Explain the importance of valuation in merger and acquisition

FinanceFinance ManagementBanking & Finance

Valuation is an effective management tool, which helps the business in achieving the business objective by showing the value of business in its life cycle. In general valuation is done to resolve tax/legal issues; however it is also performed for various reasons like selling a business or acquiring a business.

Valuation has a set of procedures which are set to estimate the economic value of an owner's interest in a business. Valuation is done by a qualified person, they first analyse the company's financial statements and consider both quantitative information and qualitative information.

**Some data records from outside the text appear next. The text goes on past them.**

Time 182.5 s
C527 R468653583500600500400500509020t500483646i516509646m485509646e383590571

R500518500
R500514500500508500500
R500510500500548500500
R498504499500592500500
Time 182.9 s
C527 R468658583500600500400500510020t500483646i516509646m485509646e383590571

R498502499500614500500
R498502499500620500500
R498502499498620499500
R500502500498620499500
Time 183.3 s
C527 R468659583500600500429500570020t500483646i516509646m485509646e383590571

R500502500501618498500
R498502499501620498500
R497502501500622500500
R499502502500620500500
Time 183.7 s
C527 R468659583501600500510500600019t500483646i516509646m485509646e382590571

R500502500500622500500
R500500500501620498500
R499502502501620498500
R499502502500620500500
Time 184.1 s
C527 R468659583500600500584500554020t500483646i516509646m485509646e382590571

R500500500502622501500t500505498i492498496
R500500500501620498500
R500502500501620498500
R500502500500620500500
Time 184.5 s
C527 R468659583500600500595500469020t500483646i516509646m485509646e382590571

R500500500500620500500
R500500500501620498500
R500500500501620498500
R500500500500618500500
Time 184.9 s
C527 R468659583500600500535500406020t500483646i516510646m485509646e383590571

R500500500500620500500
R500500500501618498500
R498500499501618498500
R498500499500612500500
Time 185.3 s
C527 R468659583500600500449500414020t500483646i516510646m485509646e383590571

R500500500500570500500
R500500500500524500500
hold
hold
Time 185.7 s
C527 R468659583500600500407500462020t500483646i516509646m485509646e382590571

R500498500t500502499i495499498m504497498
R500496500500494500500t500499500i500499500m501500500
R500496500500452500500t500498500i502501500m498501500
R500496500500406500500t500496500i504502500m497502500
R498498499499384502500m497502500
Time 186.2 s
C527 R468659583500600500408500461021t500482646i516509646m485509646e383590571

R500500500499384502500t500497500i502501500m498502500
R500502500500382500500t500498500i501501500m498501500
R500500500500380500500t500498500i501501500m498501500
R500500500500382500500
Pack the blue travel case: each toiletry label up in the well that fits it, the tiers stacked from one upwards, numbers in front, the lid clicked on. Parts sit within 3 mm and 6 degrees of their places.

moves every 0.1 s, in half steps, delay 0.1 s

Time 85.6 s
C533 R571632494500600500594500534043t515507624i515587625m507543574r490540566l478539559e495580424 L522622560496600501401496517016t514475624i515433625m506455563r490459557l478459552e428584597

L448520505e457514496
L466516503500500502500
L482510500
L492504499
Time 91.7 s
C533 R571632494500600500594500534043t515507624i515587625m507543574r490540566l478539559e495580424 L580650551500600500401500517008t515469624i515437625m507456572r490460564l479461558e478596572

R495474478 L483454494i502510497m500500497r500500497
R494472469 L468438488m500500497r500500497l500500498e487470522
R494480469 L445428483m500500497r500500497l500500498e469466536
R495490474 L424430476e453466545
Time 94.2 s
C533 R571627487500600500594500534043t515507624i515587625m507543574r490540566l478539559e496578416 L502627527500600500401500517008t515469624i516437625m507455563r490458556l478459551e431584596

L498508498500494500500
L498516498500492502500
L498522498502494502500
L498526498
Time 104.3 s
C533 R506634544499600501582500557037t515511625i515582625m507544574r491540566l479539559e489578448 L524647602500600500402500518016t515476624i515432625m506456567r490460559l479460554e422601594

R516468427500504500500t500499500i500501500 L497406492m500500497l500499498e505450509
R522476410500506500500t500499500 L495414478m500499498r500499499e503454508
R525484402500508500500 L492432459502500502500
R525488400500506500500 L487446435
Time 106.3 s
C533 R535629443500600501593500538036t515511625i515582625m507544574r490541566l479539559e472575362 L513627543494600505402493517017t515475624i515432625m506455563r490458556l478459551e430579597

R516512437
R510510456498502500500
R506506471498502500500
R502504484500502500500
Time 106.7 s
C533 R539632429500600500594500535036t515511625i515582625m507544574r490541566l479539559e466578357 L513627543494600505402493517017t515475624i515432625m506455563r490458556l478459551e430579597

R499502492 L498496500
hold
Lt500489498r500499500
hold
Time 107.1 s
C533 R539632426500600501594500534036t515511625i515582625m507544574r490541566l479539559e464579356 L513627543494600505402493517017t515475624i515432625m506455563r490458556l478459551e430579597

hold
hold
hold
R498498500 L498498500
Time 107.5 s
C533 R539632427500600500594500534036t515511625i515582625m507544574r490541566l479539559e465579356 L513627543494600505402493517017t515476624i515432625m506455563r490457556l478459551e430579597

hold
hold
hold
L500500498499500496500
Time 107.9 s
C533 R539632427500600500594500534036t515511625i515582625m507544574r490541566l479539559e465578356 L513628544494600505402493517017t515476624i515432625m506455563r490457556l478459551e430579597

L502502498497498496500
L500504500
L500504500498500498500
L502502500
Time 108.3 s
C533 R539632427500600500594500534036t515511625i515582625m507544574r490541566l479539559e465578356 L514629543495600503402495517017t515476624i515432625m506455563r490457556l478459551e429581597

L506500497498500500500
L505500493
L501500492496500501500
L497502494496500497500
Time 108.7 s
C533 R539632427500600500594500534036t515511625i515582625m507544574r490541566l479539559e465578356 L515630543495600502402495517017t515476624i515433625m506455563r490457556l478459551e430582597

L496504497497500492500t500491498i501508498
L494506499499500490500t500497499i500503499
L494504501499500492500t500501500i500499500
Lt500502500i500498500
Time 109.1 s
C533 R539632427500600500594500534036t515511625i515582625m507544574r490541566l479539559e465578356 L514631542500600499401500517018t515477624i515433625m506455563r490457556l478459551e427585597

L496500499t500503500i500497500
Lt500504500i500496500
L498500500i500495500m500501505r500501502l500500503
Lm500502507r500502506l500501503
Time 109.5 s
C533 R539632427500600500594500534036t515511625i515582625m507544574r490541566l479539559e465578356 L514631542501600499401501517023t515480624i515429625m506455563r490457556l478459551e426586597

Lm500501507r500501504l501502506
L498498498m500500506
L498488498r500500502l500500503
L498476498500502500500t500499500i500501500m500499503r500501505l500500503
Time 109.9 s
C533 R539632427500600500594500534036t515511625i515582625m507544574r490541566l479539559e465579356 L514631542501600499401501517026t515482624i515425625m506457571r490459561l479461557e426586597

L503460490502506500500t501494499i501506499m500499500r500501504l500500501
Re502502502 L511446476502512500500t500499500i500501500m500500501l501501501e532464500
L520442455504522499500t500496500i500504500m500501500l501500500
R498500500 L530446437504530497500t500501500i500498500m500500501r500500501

Then the necessary adjustments are made to benchmark. Sometimes valuation exposes the weak financials, underperforming assets, accounting controls and operating ratio (which are weak). Overall valuation process provides both strength and weakness of a company

Key considerations considered while valuation are nature of business, business background, products, services, economic environment, life cycle (industry), political environment, customer relationships, compensations, working capitals, liabilities, goodwill, intangible assets, market position, industry landscape (competitive), customer base, assets, market approach, business interest etc.

Importance

The importance of valuation in merger and acquisition is explained below −

  • Baselin − Valuation serves as an indicator and tells about what can be done. Valuation tells how you are doing in business.

  • Future course − Valuations tells about the improvements/changes in business, technology needs and employees' requirements.

  • Progress − Valuation tells about business progress compared with forecasted to actual/real. It plays a significant role in decision making.

  • Gap identification − Key performance indicators are used in identifying gaps and for potential improvements in business.

  • Manage − Valuation helps business to have a holistic view and helps in making strategic decisions, which have impact on the bottom line of business.

  • Accountability − After gaps are identified, there occurs accountability in achieving the goals.

  • Benchmark − Helps in creating benchmarks (if no data available) against their competitors.

  • Price − Past valuations help in fixing base price. By knowing the base price, we can estimate the worth of the product/service.

  • Capital − In borrowing a capital, financial institutions/private parties/Banks will ask for valuation first.

  • Property plan − With the valuation, owners can plan to increase their/business financials for the future.